Ackowledgements/Agradecimentos
164
ACKNOWLEDGMENTS/AGRADECIMENTOS To Dr. Fleisher, which opened the doors of his laboratory to me twice, initially as a fellow and again as staff clinician. His support, encouragement, positive criticism and friendship made this whole work possible. Tom, I could never thank you enough. To Michael Lenardo, for having received me in his laboratory as a post-doc, where I could be exposed to science with high technical and ethical standards, done by people with a smile on their faces. To my friends Nicolas Bidere, Lixin Zheng, Keiko Sakai and Andy Snow, for being so patient during my training in diverse bench techniques.
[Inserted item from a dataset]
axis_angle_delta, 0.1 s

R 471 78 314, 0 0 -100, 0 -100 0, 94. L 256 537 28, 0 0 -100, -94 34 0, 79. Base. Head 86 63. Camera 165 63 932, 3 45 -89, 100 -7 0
To the Flow Cytometry laboratory, specially Maggie Brown, Shakuntala Gurprasad, Jackie Cleary and Jennifer Stoddard, for teaching me so much flow and feeding me with cookies and cakes. To the NIH ALPS group, specially Koneti Rao, Joie Davis and Susan Price, for the long and continuing collaboration over these years. MINHA FAMÍLIA: Christianine, você foi a pedra fundamental desse trabalho. Sem você nada teria acontecido, e eu sequer teria exisitido como pesquisador. Obrigado por todo o amor, sacrifício e paciência. Te amo. Agradeço aos meus filhinhos Filipe e Davi, simplesmente por existirem e me trazerem tanta alegria, encherem os meus dias de significado. Mamãe, obrigado por enfrentar a distância dos seus netos e de nós, e assim mesmo me dar apoio. Lembro de você em todos os momentos da minha vida. Pai, obrigado pela força, mesmo sem ter a minima idéia do que estou fazendo nos EUA. Janinne, Janilton e Jarbinhas (por ordem de senioridade!), mesmo à distancia o seu amor e torcida me mantiveram indo em frente. Obrigado por me apoiarem integralmente.